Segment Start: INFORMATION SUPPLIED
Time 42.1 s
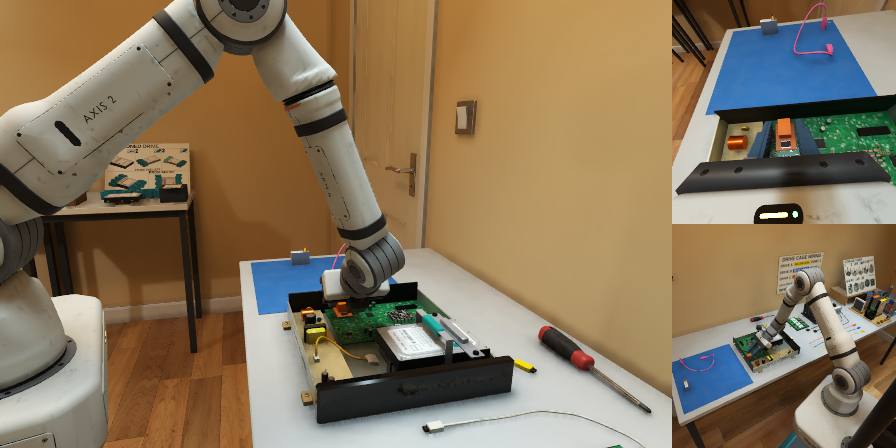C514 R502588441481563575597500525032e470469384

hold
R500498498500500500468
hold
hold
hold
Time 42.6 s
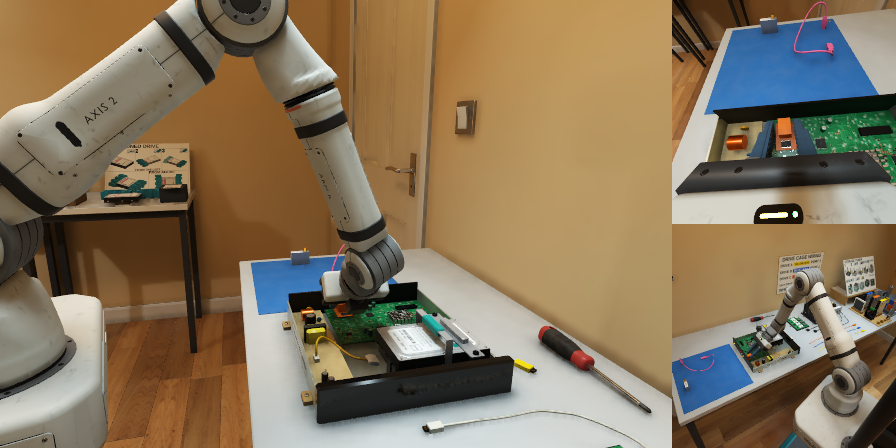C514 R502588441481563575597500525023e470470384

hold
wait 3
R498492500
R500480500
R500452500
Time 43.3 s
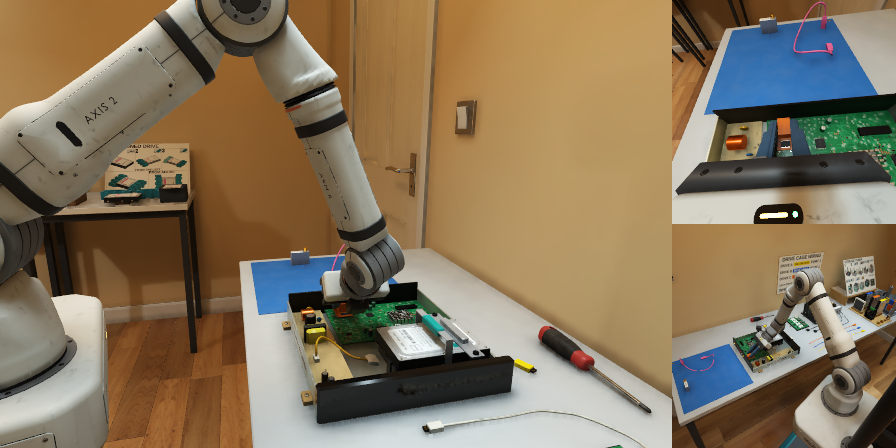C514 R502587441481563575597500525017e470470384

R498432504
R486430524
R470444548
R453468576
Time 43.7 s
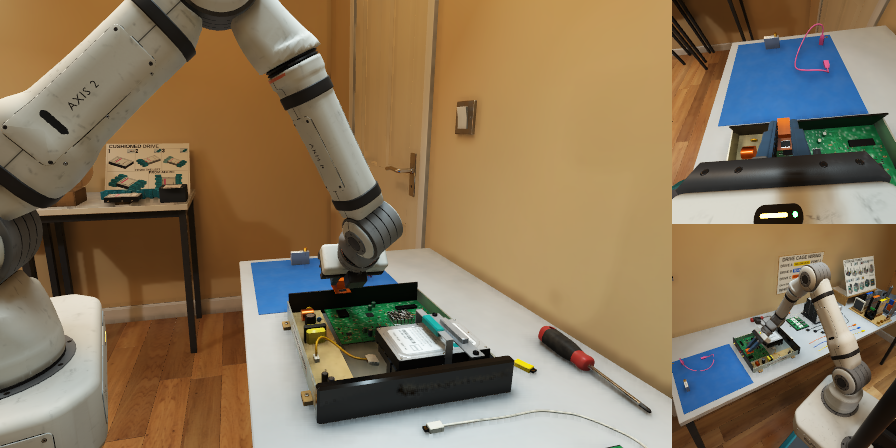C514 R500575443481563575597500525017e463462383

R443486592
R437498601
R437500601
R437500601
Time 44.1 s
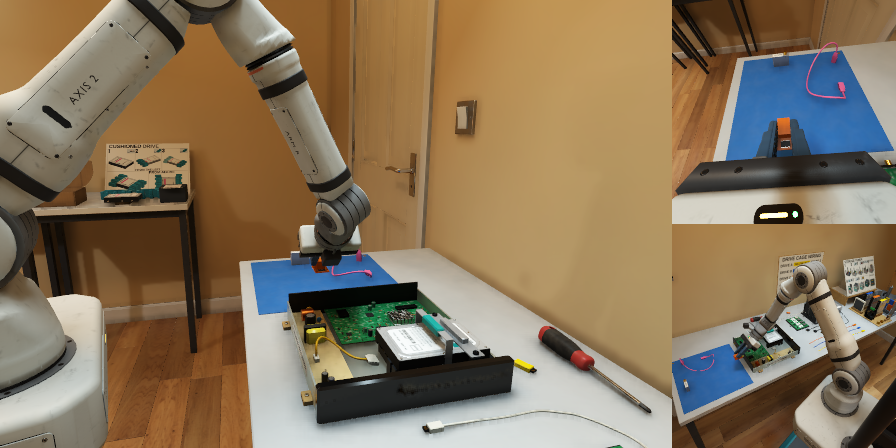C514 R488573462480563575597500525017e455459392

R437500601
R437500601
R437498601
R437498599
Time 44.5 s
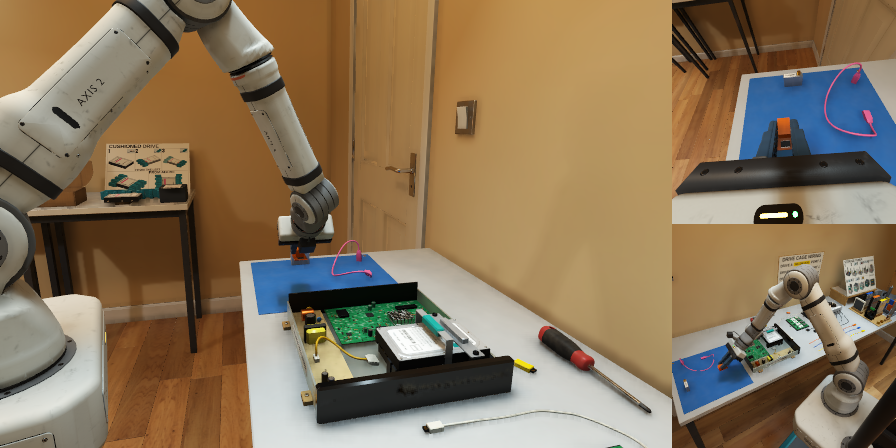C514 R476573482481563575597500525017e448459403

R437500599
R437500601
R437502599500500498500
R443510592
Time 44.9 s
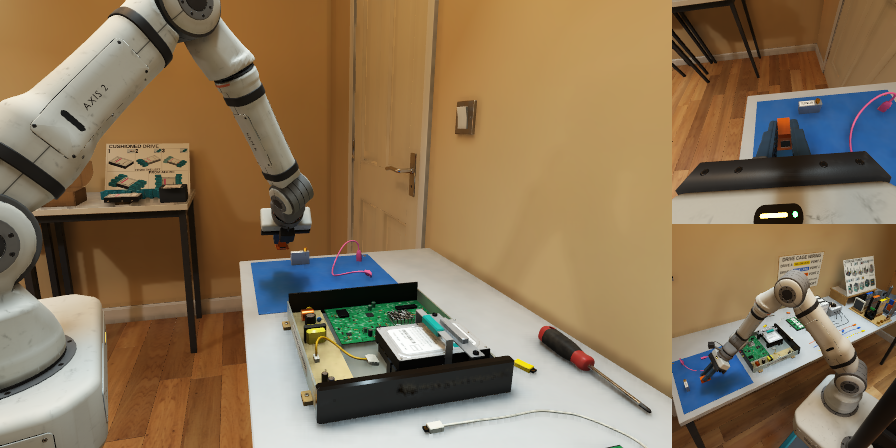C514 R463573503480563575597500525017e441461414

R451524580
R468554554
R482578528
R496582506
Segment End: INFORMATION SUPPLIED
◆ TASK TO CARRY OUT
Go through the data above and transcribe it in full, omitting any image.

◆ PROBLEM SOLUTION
Time 42.1 s
C514 R502588441481563575597500525032e470469384

hold
R500498498500500500468
hold
hold
hold
Time 42.6 s
C514 R502588441481563575597500525023e470470384

hold
wait 3
R498492500
R500480500
R500452500
Time 43.3 s
C514 R502587441481563575597500525017e470470384

R498432504
R486430524
R470444548
R453468576
Time 43.7 s
C514 R500575443481563575597500525017e463462383

R443486592
R437498601
R437500601
R437500601
Time 44.1 s
C514 R488573462480563575597500525017e455459392

R437500601
R437500601
R437498601
R437498599
Time 44.5 s
C514 R476573482481563575597500525017e448459403

R437500599
R437500601
R437502599500500498500
R443510592
Time 44.9 s
C514 R463573503480563575597500525017e441461414

R451524580
R468554554
R482578528
R496582506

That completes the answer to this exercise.